Each flower can produce thousands of tiny seeds in small capsules, each seed having a tufts of hair for wind dispersal. Seeds break free all at once on windy evenings, an eye catching spectacle as the tree imparts solar plasma into each bulb to protect it—countless tiny suns scattering into the night! Yet there are still many local species with resistances to solar magic which will readily gobble these up, few surviving their journey. And in order to germinate, seeds must saturate in damp soil especially older seeds. Freshly dispersed seeds germinate easily when they fall on wet soil but if they do not reach a suitable place, they lose their viability within a few weeks of dispersing.


Uses


Tamarisk trees are used ornamentally, as windbreaks and as shade trees. The wood is also useful for carpentry, bows made from their wood and ibex horns are extremely powerful. Tamarisk are also useful as fire barriers, naturally releasing a watery aura in response to fire. Even dry, their wood is difficult to burn as it's ash content is 30%-40% as well as because of the salt on its leaves. It will regrow after fire unless it's crown root is destroyed.

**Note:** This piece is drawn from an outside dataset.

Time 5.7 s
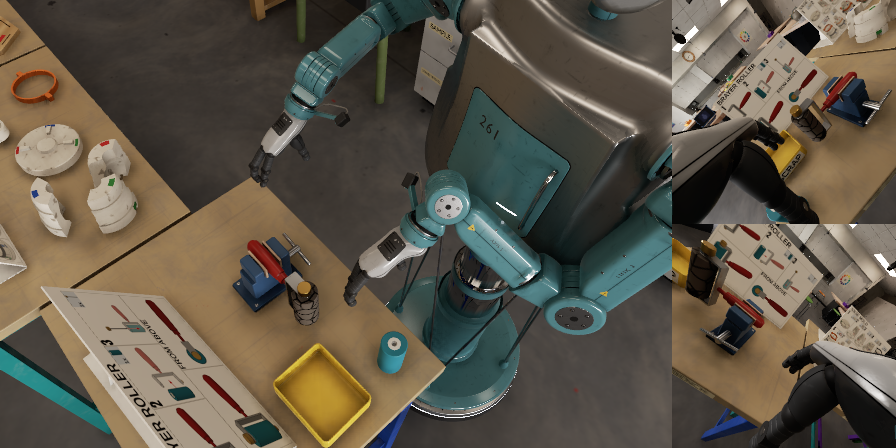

Thanks to its height and the shade it provides, capable of living without irrigation in harsh desert environments, this tree is often cultivated in the yards of homes in Arabiyy villages. There are even those who cultivate a substance called manna from the maliha tamarisk. Certain aphids with Ithisda's Touch are able to extract water from the tree without triggering it's defenses, secreting a sweet edible substance which imparts concentrated, drinkable water. Desert travelers have been known to survive off of manna. It is extremely hydrating and a natural sweetener.